Первая песнь невинности, она же опыта

1

   Москва переменилась здорово. Когда Ордынский уезжал, народ его страны стоял вдоль тротуаров колеблющимся строем и безыскусно, жалко, обреченно, прожженно, оборотисто, напропалую торговал вареными джинсами, китайскими кедами, мужскими свитерами, пестрыми, как пончо, и дамскими кофтами с люрексом, японскими магнитофонами и запчастями к консервным банкам Волжского автомобильного завода, захватанным «Плейбоем» с прошлогодней «девушкой месяца» и плюшевыми монстрами кислотно-синтетического спектра, купальными костюмами размера экстра-эль и зимними кальсонами с начесом, жевательной резинкой и барьерным латексом – в похожих, одинаково сулящих элизейские блаженства упаковках, латунными нательными крестами и матрешками с румяными харизмами вождей, поддельными духами «Опиум» и растворимым сублимированным кофе, спортивной униформой для занятий рэкетом и датской, немецкой, голландской просроченной ветчиной, томами Блаватской и бисерящимися инеем кусками мороженой говядины, волдыристыми чебуреками и ломом черных и цветных металлов, человеческим горем и «вечной музыкой» (в подземных переходах, чередуясь, клянчили немного мелочи в картонные коробки безногие, безрукие, слепые инвалиды и тонколицые насупленные мальчики с гноящимися черными обрубками Вивальди и алюминиевыми костылями Морриконе).

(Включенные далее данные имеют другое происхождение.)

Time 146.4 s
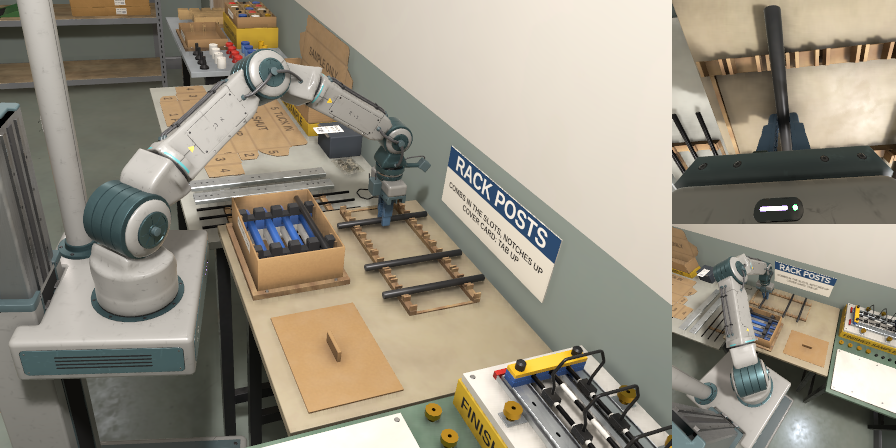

   Тогда как будто каждый чуял на горле костистую хватку реального голода; богатые, чьи кавалькады черных джипов проносились по хордам центральных проспектов, жирели в непрерывном ожидании припадка тринитротолуоловой истерики, мгновенного горения, разлета денежного вещества, как будто заместившего им плоть и сделавшего организм громадным (вот это ощущение небывалой протяженности сознания, души и в то же время малости и легкой уязвимости обыкновенного, под девяносто килограммов, тела – так жил его, Ордынского, отец: раздастся сухой, будто треснула ветка, хлопок под днищем «Мерседеса», и безразмерная душа, всесильный разум, помыкающий астрономическими величинами, взорвется, чтоб отдаться без остатка черной пустоте), и все были налиты этим страхом по самые макушки, у всех и под колесами, и под ногами стыла пустота.
   Теперь вот эта новая Москва, чьи окна, фонари, витрины Иван нанизывал на зрительную ось, текла, переливалась полчищами мозаичных, неоновых и плазменных реклам – пестрей, чудаковатей, хаотичней, чем в Бангкоке… сияла с верхотур иллюминациями тоталитарных транснациональных брендов, зияла окнами плакатов, манила низвержениями артезианских вод и оранж-джусов, ликующими брызгами коньячных, водочных потоков, которые прозрачно расшибались о ледяные кубики в бокалах, дразнила молочными реками молодильных кремов, выжимаемых из сочных половинок манго и папайи, чтоб выгладить и вылизать, умастить и изнежить до неживого совершенства сияющую кожу жемчужно-матовых красавиц – нимф мыла и шампуней, демонстраторш собольих шуб и нижнего белья – рекламы перестали быть окном в другую жизнь, заокеанскую, почти недостижимую; теперь вот этим легким, почти что безусильным приближением к безукоризненной модели человека, к фотографическому снимку все в этом городе и жили, сходя в живую жизнь с коммерческих экранов, а может быть, наоборот, с макушкой скрываясь в заэкранной топи и не заметив перехода, грани.
   Иван физически, как ветер с моря, ударяющий в лицо, все время ощущал тугие денежные токи, переполняющие площади и улицы: да, деньги есть предельная абстракция, но, кажется, и мысль, идея не может не иметь физического предъявления в мире; по крайней мере, здесь, в Москве, вот эта мысль о деньгах сгустилась до плотности ветра, материи, которую любой и каждую секунду может ощутить. Похоже, что энергетическая масса денег, сбежавшихся в Москву, пробила все плотины, переполнила вот эту ненасытную воронку и напрочь вытеснила страх и голод куда-то далеко окрест, вовне, в пространства остальной страны, другого состояния, кроме борьбы за выживание, не знающей.
   Москва купалась в нефти – другого материального богатства, кроме сырого вещества, горючей крови недр, у родины и нет; ее так стало много, что хватит всем, не только умникам вроде Иванова отца; мужчины высшей расы поделили нефтяные поля и расслабились, московский люд наелся до отвала и обмяк; страх перед будущим и вектор дальнейшего развития отсутствовали напрочь: рай уже будто обретен, обетованная земля достигнута, все будет так, как есть сейчас, еще сытнее, вольготнее и слаще.